The Main Boundary Thrust is another major thrust fault in the Himalaya orogenic wedge that was active in the Cenozoic. It runs parallel to the MFT with a spacing distance of about 20 km.

== Shortening rate ==
Shortening rate varies across the MFT; these figures provide the speed in various locations.
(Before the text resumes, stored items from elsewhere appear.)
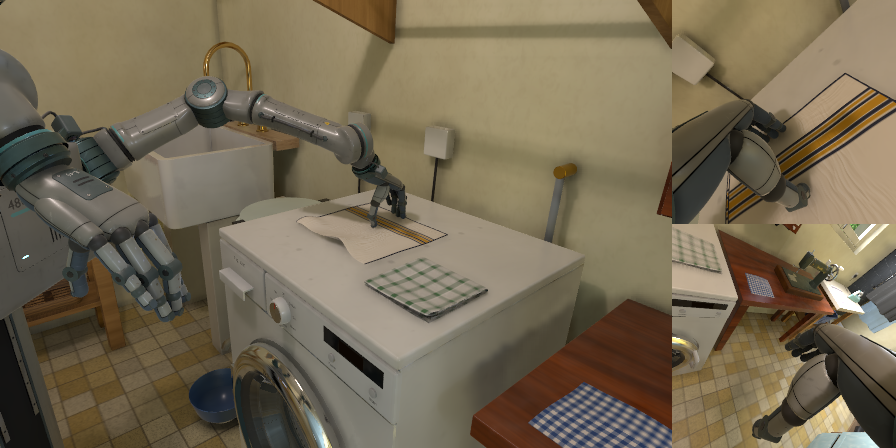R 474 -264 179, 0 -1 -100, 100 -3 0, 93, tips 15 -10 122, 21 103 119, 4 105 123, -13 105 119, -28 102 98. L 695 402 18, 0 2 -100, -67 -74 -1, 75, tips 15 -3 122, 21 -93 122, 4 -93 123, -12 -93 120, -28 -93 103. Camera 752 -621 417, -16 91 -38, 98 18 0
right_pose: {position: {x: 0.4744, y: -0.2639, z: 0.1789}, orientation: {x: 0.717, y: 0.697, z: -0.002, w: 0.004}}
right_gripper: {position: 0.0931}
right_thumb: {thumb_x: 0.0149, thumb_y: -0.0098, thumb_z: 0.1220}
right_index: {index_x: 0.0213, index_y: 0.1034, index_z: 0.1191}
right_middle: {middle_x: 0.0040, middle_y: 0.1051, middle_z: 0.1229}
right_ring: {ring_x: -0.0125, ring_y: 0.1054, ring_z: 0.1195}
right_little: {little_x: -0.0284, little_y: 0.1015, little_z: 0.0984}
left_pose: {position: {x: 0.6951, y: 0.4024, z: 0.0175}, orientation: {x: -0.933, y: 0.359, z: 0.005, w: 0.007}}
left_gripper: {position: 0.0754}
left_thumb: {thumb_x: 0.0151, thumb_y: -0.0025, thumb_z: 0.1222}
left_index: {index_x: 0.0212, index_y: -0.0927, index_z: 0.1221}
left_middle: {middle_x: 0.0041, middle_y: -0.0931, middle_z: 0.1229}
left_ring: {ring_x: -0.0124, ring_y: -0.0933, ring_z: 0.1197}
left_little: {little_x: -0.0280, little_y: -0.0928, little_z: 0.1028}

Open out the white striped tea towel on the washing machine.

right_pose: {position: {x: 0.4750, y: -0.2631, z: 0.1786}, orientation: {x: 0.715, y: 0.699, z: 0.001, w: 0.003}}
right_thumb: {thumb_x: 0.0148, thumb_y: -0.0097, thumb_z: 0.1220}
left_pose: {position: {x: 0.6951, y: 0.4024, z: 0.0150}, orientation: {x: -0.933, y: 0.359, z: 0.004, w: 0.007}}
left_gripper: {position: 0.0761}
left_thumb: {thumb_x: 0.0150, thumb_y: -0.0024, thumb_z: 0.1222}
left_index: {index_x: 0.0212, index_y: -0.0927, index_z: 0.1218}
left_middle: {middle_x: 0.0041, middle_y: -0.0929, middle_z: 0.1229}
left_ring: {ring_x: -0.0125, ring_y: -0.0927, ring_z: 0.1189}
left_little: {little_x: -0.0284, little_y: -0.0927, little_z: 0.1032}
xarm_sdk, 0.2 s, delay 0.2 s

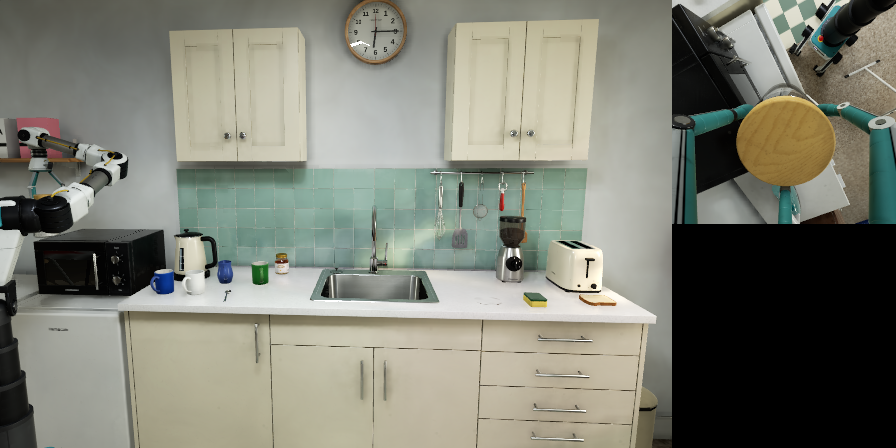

| Region | Rate (mm/yr) | Notes |
|---|---|---|
| Pakistan | 14 ± 4 | Minor components within the Himalayas also account for shortening. |
| Northwestern India | 12 ± 2 |  |
| Nepal | 21 ± 1.5 |  |
| Bhutan | 17.5 ± 2.5 |  |

== Seismic activity ==
The MFT accommodates almost the entire rate of subduction of the Indian Plate; numerous large earthquakes have occurred along this fault, and is expected to produce more in the future. Many earthquakes associated with the MFT has resulted in visible ground ruptures, as seen in the Bihar earthquake of 1934 and 1505 magnitude 8.2–8.8 earthquake.